Izabella Yaylyan

Personal information
- Born: 4 January 1995 (age 31)

Sport
- Country: Armenia
- Sport: Weightlifting
- Weight class: 55 kg; 59 kg;

Medal record
Women's weightlifting
Representing Armenia
European Championships
| Bronze medal – third place | 2023 Yerevan | 55 kg |

= Izabella Yaylyan =

Armenian weightlifter (born 1995)

Izabella Yaylyan (Իզաբելլա Յայլյան) is a female weightlifter born on 4 January 1995 in Yerevan, Armenia. In 2021, she represented Armenia at the 2020 Summer Olympics in Tokyo, Japan. She finished in 7th place in the women's 59 kg event. She won the bronze medal in the women's 55 kg event at the 2023 European Weightlifting Championships held in Yerevan, Armenia.

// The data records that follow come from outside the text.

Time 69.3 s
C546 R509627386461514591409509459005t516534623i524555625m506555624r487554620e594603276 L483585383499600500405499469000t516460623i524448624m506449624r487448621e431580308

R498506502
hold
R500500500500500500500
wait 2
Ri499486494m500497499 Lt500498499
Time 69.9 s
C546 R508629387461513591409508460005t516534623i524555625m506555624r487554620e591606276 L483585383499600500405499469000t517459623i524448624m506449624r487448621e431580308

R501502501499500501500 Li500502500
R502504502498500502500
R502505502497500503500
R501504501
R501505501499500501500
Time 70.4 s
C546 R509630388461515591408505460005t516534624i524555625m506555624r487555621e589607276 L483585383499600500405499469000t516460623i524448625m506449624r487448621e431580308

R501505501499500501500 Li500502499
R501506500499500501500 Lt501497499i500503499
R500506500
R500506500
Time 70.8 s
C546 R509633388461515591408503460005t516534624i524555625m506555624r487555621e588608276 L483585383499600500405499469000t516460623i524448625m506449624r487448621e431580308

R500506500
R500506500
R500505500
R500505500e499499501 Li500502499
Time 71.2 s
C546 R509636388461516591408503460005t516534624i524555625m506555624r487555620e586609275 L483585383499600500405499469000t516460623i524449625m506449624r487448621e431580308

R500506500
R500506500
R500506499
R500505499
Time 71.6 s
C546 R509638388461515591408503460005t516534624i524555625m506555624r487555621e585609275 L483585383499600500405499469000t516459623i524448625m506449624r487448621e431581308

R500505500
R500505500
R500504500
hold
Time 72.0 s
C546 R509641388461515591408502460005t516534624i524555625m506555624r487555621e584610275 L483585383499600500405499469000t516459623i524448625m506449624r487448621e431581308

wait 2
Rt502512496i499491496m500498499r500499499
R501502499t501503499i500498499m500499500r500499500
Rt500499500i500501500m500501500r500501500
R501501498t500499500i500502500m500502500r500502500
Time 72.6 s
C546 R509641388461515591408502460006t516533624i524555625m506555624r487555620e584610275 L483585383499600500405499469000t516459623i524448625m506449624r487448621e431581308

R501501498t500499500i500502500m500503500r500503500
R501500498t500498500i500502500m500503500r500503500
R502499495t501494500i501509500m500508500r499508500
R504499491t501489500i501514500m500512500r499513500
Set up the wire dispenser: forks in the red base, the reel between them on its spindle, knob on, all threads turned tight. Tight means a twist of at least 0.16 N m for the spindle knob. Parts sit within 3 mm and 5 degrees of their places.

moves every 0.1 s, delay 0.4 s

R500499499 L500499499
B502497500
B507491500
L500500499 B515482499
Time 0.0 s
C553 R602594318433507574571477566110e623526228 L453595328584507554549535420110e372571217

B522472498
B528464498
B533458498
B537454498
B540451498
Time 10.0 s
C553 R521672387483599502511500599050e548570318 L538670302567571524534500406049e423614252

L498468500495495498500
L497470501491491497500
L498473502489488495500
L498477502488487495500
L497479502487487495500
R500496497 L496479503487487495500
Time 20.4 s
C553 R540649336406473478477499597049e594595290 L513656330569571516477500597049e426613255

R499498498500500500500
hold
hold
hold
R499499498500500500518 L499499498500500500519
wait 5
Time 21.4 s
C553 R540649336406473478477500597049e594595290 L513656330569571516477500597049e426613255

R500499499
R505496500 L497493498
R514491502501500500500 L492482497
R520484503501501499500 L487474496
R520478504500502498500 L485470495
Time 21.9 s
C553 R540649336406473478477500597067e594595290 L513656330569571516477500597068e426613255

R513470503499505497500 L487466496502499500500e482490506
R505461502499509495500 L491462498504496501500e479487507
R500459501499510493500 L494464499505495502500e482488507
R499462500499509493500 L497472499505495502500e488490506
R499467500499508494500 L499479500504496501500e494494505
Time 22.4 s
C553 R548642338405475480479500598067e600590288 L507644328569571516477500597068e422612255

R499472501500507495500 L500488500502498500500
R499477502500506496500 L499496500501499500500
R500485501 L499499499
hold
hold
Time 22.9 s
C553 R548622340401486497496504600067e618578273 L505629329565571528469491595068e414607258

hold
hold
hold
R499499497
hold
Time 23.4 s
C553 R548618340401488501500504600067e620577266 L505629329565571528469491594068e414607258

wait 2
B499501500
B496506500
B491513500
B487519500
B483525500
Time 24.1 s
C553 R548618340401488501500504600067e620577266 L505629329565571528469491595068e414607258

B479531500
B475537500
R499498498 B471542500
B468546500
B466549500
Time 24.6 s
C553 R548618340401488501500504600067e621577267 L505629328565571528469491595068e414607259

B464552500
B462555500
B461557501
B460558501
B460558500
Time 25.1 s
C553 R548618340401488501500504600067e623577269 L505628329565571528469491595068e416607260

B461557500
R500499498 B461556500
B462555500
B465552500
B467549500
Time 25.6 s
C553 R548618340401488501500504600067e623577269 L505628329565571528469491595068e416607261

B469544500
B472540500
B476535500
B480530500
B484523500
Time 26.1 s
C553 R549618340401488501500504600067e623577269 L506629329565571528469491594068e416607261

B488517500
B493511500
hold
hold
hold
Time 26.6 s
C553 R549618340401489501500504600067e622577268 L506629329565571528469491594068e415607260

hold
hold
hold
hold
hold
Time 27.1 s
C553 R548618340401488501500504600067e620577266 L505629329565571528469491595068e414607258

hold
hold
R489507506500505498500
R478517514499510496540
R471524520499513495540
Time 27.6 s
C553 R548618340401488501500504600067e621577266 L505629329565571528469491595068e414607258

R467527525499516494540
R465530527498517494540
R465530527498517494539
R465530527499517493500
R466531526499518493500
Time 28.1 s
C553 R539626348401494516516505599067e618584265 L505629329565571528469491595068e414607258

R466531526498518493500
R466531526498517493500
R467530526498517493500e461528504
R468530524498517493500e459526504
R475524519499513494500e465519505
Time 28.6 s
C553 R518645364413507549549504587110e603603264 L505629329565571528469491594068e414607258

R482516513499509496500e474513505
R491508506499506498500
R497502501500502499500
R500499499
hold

Yaylyan won the gold medal in her event at both the 2014 European Junior & U23 Weightlifting Championships held in Limassol, Cyprus and the 2015 European Junior & U23 Weightlifting Championships held in Klaipeda, Lithuania. In 2017, she won the bronze medal in the women's under-23 58 kg event at the 2017 European Junior & U23 Weightlifting Championships held in Durrës, Albania.

At the 2021 European Weightlifting Championships in Moscow, Russia, she won the silver medal in the women's 55 kg Snatch event.